Hi Rebecca…I am glad the vertigo stopped and hopefully it has subsided for now. I am up late tonight, cant sleeep, lot of stress at work and the drive to and from causes much anxiety. And I know what you mean about waking in the morning. Every morning I wake with a headache, some really bad, some bearable. But I sit up gingerly and pray I will at least be “not too dizzy or off balance” today. I have yet another appt with my neuro on the 18th I think I am ready to try another med, But since I’ve tried and failed four so far I’ll just have to see what she recommends. I do know that over the weekend I overindulged, we ate at Ruby Tuesdays with one of my granddaughters and the next mornng I paid for it with one of the worst dizzy migraines I have had in a long time. I knew better but couldn’t help myself. There has to be some enjoyment, right?! But I guess not at my heath’s expense. Well I hope tomorrow is better for you. This certainly is a frustrating and debilitating disease for us all. Keep up the good fight and take care,

Karen

HI Rebecca - So sorry to hear this. It sounds really horrible. I have yet to have a really bad spinning spell that lasts for more than a minute or 2 but unfortunately am holding my breath on that!

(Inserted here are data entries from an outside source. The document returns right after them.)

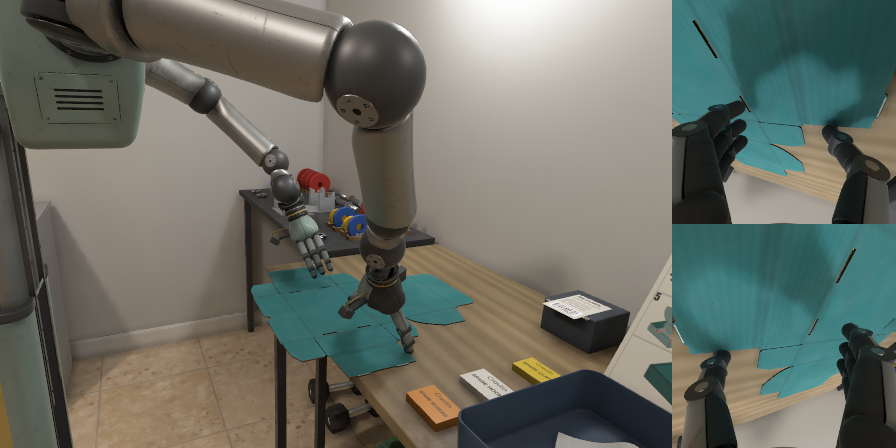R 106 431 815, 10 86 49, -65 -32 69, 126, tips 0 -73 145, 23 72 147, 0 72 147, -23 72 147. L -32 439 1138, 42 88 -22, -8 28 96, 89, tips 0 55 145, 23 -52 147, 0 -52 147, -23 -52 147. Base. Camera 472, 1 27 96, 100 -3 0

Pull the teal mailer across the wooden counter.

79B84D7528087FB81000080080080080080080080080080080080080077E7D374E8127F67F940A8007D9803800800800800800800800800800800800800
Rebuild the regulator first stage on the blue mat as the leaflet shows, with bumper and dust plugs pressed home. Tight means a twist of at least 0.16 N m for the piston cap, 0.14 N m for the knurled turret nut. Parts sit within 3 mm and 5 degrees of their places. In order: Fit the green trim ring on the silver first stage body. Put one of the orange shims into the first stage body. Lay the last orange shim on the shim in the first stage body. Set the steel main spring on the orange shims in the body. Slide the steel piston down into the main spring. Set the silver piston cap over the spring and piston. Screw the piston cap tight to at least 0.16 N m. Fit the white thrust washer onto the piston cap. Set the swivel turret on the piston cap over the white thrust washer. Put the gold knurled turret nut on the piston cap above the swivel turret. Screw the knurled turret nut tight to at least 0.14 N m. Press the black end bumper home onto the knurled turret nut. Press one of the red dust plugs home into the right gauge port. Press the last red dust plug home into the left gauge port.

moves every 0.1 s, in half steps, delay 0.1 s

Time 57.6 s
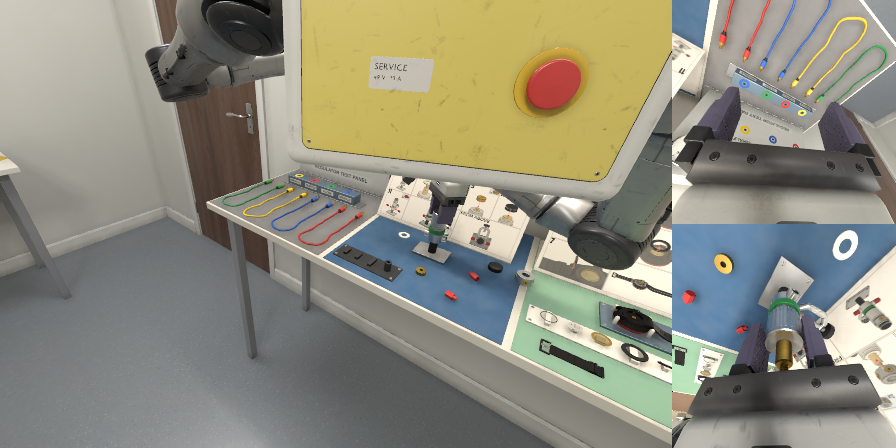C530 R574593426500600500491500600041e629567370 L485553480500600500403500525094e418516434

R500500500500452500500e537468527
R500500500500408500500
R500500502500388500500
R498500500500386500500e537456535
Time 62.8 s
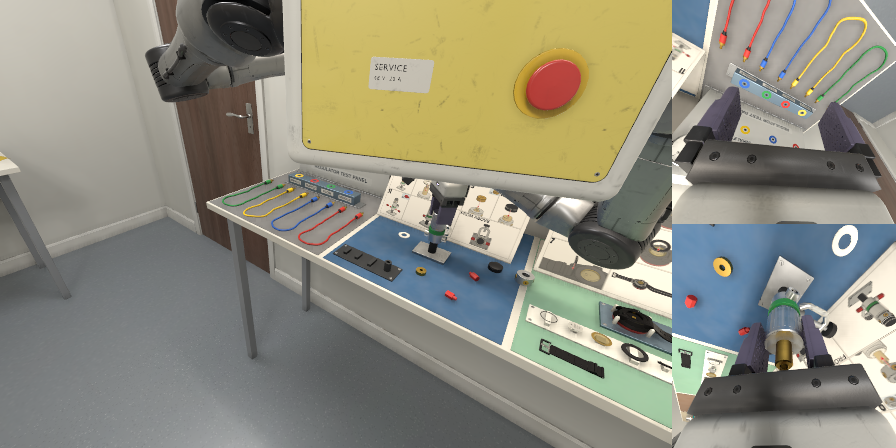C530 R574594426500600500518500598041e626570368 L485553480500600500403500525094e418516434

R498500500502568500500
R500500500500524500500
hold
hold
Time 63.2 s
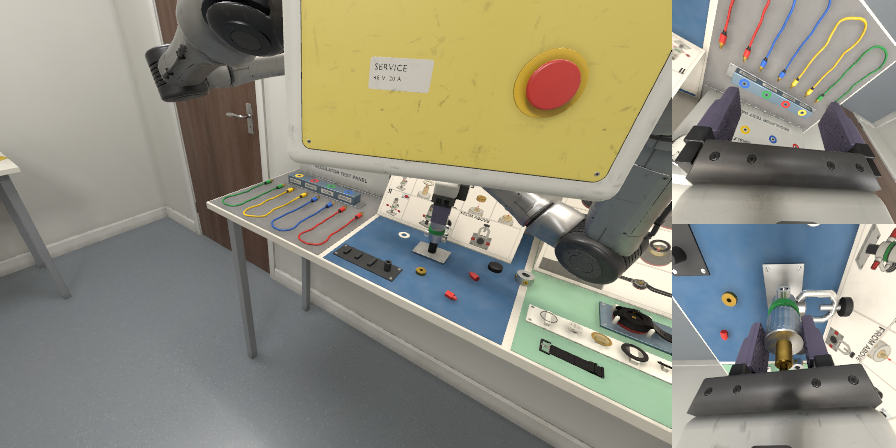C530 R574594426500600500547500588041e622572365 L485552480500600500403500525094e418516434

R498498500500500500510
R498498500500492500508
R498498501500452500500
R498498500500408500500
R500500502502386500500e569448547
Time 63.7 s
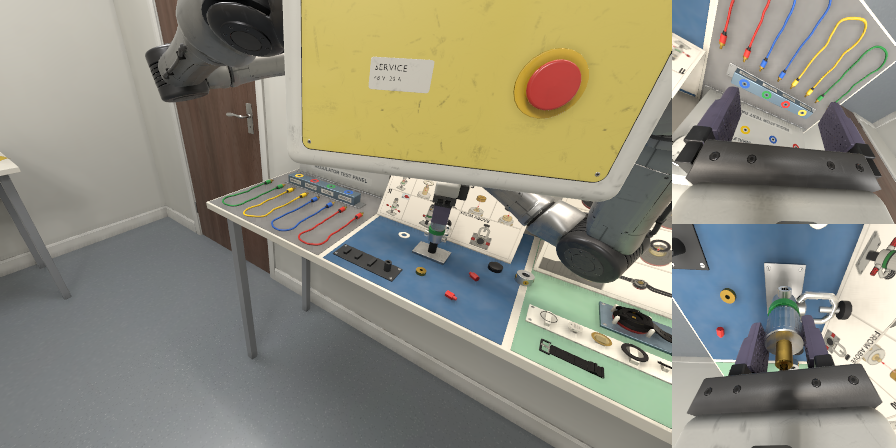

I hope the worst is over now for you and you are feeling better. Do you have to stay off the depakote now? What does your neuro think is the next step.

Hang in there - I know how crazy hard this is especially with little children. I have 2 and know full well the panicky feelings about not being able to take care of them, feeling guilty etc. I hope you are able to get some rest and are recuperating.